Methods: To analyze the clinical characteristics and outcome of SLE-IPO, we retrospectively enrolled 68 SLE patients with IPO syndrome as the case group and 323 randomly matched SLE patients without any gastrointestinal manifestations as controls out of 3937 inpatients at Peking Union Medical College Hospital (PUMCH) from 2003 to 2013. IPO was diagnosed according to gastrointestinal symptoms, gaseous small bowel distension with air-fluid levels showed by radiographic signs or thickened gastric wall and dilated small or large bowels showed by CT scan, otherwise, patients were excluded. The case-control study was conducted to compare the clinical and laboratory data. The outcome of SLE-IPO was also investigated.

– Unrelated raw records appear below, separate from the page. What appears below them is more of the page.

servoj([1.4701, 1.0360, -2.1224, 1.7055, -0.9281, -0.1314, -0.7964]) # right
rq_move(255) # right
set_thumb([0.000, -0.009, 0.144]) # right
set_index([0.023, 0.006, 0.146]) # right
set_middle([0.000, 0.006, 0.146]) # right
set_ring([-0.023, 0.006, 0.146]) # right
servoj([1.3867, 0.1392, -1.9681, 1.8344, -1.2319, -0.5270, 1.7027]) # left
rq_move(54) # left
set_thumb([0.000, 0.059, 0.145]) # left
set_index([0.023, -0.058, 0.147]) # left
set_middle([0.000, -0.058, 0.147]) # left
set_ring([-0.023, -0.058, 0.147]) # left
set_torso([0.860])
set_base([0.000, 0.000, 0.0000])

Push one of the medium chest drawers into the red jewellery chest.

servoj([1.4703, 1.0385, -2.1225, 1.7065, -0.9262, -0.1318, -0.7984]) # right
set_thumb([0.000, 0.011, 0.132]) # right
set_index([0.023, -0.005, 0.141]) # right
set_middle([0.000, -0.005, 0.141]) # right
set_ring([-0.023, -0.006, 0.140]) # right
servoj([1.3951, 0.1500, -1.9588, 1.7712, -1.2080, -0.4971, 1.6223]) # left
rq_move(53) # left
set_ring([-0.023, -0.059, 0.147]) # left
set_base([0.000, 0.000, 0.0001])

Results: Within the last 10 years at PUMCH, the prevalence of IPO in SLE patients was 1.73% and the in-hospital fatality rate was 8.8%. 58.8% of the SLE-IPO manifested as the initial presentation of SLE. Ureterohydronephrosis was the most common complication (60.3%) in SLE patients with IPO and the incidence of biliary tract dilation was 7.9%. SLE patients with IPO were always diagnosed at earlier stage of SLE with higher frequency of hematological disturbance, polyserositis and hypocomplementemia than control patients. Ureterohydronephrosis (OR = 90.322, 95% CI 21.283–383.32, p = 0.000), hypocomplementemia (OR = 10.437, 95% CI 1.341–81.217, p = 0.025) and elevated CRP level in serum (OR = 5.143, 95% CI 1.401–18.876, p = 0.014) were independent risk factors for IPO in SLE disease. However, the positivity of anti-dsDNA antibody was a protective factor for SLE with IPO (OR = 0.222, 95% CI 0.061–0.8, p = 0.021). SLE-IPO patients with long IPO duration, diagnosed at late stage of SLE or concurrent with megacholedochus and ureterohydronephrosis always had unfavorable outcome.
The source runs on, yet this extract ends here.